In the proving step, the colors (AES encrypted) have to be sent to the verifier. The verifier selects one random edge, asks for the keys, and checks if the vertices on the edge have the same color. If not, the process is repeated 1000 times. A successful proof is rewarded with the flag.
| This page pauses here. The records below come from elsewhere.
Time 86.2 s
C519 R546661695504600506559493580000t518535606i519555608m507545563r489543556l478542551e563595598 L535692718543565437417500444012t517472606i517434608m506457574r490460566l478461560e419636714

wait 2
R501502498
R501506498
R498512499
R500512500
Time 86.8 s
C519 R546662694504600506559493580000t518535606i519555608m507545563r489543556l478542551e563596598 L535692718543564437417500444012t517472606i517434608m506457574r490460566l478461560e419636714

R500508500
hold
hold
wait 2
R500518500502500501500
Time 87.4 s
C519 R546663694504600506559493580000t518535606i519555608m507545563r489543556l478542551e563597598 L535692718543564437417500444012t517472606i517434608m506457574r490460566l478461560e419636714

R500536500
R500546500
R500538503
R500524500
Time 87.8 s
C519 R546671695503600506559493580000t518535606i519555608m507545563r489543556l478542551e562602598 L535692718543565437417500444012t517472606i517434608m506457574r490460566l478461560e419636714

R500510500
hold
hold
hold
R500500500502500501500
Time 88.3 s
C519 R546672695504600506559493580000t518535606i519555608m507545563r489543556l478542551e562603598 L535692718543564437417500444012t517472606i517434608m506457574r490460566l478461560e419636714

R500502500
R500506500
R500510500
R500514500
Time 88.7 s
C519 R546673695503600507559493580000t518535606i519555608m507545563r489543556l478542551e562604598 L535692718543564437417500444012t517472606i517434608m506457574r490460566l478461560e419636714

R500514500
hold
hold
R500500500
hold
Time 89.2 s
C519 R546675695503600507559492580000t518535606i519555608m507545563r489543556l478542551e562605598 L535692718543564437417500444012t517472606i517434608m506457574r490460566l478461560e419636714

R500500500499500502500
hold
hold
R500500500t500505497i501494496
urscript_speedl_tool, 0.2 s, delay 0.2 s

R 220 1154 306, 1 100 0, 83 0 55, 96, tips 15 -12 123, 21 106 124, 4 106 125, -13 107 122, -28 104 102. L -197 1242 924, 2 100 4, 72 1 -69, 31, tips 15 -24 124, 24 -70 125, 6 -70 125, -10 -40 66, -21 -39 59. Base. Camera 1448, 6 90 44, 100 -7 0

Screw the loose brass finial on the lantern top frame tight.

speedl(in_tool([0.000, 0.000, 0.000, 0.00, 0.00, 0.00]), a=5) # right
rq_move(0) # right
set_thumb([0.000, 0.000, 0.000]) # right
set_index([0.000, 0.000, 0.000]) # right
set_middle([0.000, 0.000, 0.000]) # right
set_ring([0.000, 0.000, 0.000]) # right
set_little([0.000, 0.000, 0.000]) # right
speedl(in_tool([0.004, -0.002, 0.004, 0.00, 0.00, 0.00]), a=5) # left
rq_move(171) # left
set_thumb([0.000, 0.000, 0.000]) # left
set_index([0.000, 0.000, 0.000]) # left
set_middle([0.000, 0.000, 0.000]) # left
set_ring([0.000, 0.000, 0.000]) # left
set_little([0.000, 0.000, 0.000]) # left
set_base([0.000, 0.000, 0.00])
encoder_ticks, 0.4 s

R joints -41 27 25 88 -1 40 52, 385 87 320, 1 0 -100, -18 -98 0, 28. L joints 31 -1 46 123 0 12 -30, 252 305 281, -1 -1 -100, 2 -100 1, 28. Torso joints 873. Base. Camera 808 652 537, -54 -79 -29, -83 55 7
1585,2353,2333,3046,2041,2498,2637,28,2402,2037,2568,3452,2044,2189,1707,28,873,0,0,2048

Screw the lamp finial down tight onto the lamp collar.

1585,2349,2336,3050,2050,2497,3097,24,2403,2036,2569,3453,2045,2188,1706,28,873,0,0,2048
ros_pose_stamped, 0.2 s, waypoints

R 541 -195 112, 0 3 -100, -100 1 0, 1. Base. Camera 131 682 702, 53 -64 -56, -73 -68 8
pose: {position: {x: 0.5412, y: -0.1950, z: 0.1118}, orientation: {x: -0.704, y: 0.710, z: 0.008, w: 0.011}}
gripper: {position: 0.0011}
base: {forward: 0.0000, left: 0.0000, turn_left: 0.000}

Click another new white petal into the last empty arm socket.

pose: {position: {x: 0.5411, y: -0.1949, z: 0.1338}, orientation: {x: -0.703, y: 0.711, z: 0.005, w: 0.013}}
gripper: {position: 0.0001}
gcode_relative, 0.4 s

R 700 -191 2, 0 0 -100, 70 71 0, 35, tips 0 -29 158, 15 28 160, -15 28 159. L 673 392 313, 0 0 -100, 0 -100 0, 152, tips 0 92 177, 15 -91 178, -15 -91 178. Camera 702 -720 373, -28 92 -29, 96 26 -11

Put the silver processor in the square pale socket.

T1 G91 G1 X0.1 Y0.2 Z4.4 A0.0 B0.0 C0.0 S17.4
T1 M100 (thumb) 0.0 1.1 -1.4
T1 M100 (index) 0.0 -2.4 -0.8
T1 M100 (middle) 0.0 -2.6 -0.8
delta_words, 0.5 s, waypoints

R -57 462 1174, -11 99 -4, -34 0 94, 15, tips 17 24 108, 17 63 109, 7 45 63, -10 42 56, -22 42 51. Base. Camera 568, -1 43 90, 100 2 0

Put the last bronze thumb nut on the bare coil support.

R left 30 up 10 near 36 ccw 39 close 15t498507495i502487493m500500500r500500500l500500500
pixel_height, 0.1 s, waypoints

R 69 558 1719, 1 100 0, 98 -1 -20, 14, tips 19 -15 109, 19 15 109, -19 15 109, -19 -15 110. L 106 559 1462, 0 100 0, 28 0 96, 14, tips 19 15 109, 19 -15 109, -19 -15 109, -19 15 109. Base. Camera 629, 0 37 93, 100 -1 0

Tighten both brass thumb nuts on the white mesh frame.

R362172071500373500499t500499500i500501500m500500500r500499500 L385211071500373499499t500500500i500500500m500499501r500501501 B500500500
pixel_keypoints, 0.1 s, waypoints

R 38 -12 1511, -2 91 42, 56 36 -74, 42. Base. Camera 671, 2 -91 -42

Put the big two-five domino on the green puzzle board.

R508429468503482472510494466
func handle_connection(conn net.Conn) {
defer func() {
e := recover()
if e != nil {
if uerr, ok := e.(UserError); ok {
conn.Write([]byte(uerr.Error()))
}
}
conn.Close()
}()
successes := 0
for {
// Get the colors
ciphers := get_colors(conn)
// Send a challenge (pair of vertices)
v1, v2 := gen_challenge()
send_challenge(conn, Edge{v1, v2})
// Get the AES keys
k1, k2 := get_keys(conn)
if decrypt(ciphers[v1], k1) == decrypt(ciphers[v2], k2) {
// Colors don't match!
panic(UserError{"Those are the same color!"})
return;
}
successes += 1
if successes == THRESHOLD {
// Okay, I believe you
conn.Write([]byte("BKPCTF{" + flag + "}"));
conn.Close()
return
}
}
}
Our first try was to connect the prover and verifier with netcat:
mkfifo backpipe
nc 52.86.232.163 32794 0<backpipe | nc 52.86.232.163 32795 1>backpipe
But the prover sets some bytes, that the verifier doesn't accept. But worse, the prover answers with random colors! So a complete new attempt must be found.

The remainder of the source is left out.